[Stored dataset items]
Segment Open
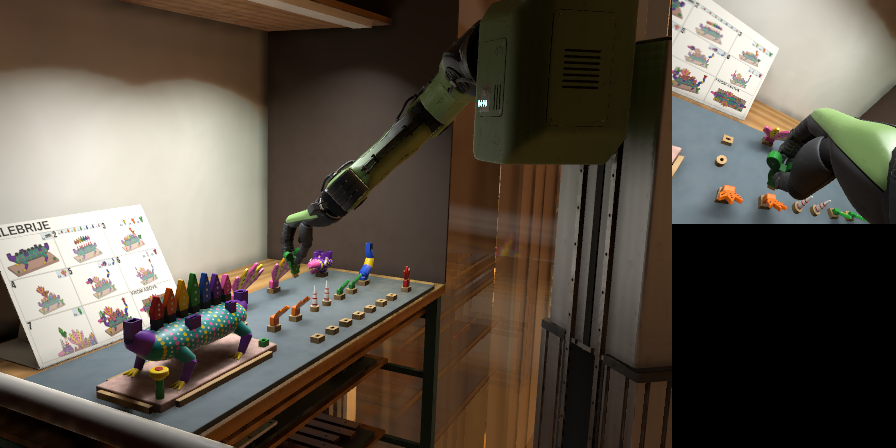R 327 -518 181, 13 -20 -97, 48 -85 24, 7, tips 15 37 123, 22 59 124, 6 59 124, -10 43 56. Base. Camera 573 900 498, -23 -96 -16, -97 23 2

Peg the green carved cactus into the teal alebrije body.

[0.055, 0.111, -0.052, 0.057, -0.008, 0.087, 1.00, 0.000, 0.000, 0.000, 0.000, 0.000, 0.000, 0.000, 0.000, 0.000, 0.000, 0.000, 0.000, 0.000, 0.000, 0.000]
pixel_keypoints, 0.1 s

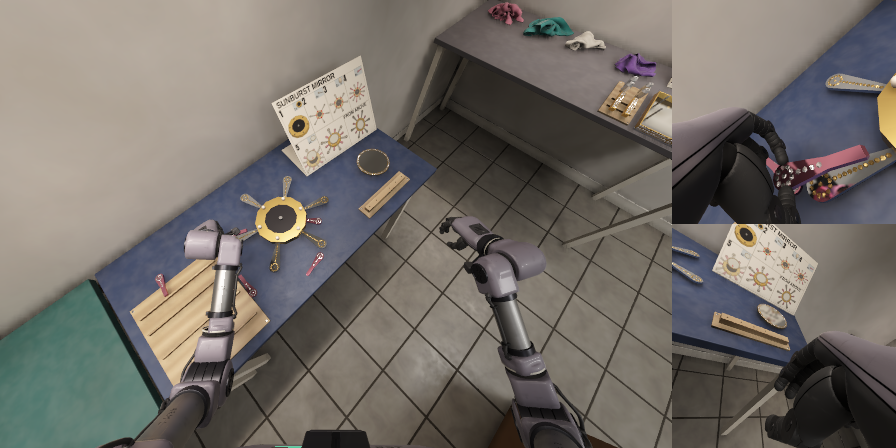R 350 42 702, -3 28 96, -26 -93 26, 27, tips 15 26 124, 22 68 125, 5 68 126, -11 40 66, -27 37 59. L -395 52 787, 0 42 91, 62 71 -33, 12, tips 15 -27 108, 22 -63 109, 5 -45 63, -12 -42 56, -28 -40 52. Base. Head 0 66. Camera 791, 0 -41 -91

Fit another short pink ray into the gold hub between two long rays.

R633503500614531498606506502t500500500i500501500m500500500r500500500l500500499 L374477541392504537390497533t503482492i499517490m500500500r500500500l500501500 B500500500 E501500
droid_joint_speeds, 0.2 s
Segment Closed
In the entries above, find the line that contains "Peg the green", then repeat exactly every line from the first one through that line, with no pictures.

R 327 -518 181, 13 -20 -97, 48 -85 24, 7, tips 15 37 123, 22 59 124, 6 59 124, -10 43 56. Base. Camera 573 900 498, -23 -96 -16, -97 23 2

Peg the green carved cactus into the teal alebrije body.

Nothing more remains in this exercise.